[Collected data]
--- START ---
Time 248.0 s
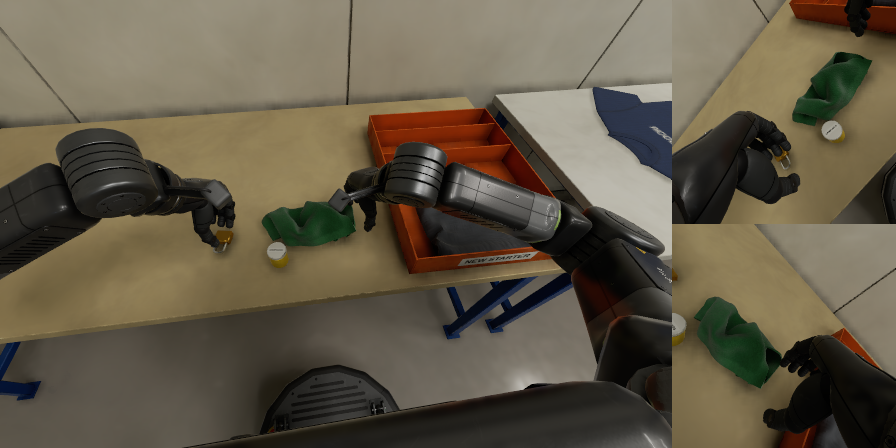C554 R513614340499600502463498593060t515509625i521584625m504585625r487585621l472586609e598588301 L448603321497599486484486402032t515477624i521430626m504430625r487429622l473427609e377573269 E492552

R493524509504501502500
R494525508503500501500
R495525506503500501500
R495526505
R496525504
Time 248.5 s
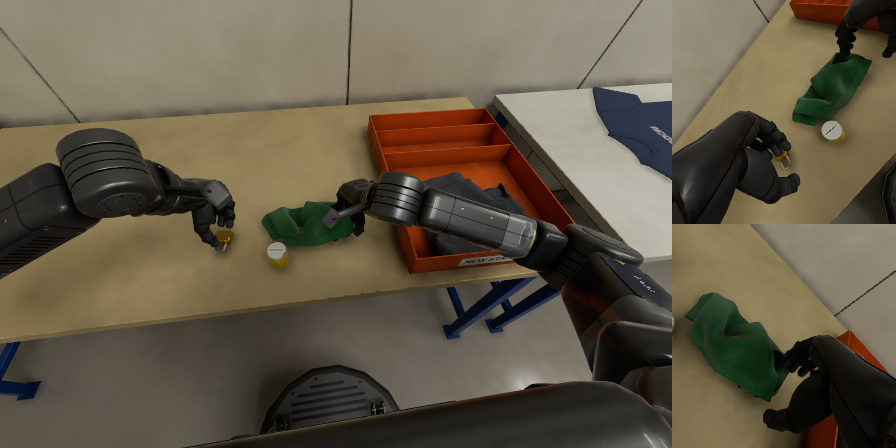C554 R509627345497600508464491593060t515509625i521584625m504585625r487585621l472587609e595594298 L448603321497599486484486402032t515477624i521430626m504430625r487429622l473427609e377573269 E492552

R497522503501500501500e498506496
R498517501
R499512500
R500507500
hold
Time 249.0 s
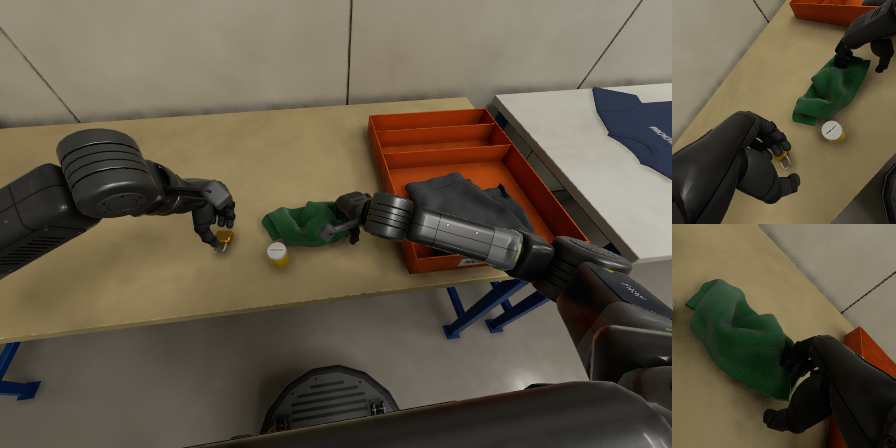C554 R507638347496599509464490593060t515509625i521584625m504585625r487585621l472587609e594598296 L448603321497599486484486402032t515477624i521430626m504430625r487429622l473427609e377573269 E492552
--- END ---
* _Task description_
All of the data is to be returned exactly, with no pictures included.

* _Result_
Time 248.0 s
C554 R513614340499600502463498593060t515509625i521584625m504585625r487585621l472586609e598588301 L448603321497599486484486402032t515477624i521430626m504430625r487429622l473427609e377573269 E492552

R493524509504501502500
R494525508503500501500
R495525506503500501500
R495526505
R496525504
Time 248.5 s
C554 R509627345497600508464491593060t515509625i521584625m504585625r487585621l472587609e595594298 L448603321497599486484486402032t515477624i521430626m504430625r487429622l473427609e377573269 E492552

R497522503501500501500e498506496
R498517501
R499512500
R500507500
hold
Time 249.0 s
C554 R507638347496599509464490593060t515509625i521584625m504585625r487585621l472587609e594598296 L448603321497599486484486402032t515477624i521430626m504430625r487429622l473427609e377573269 E492552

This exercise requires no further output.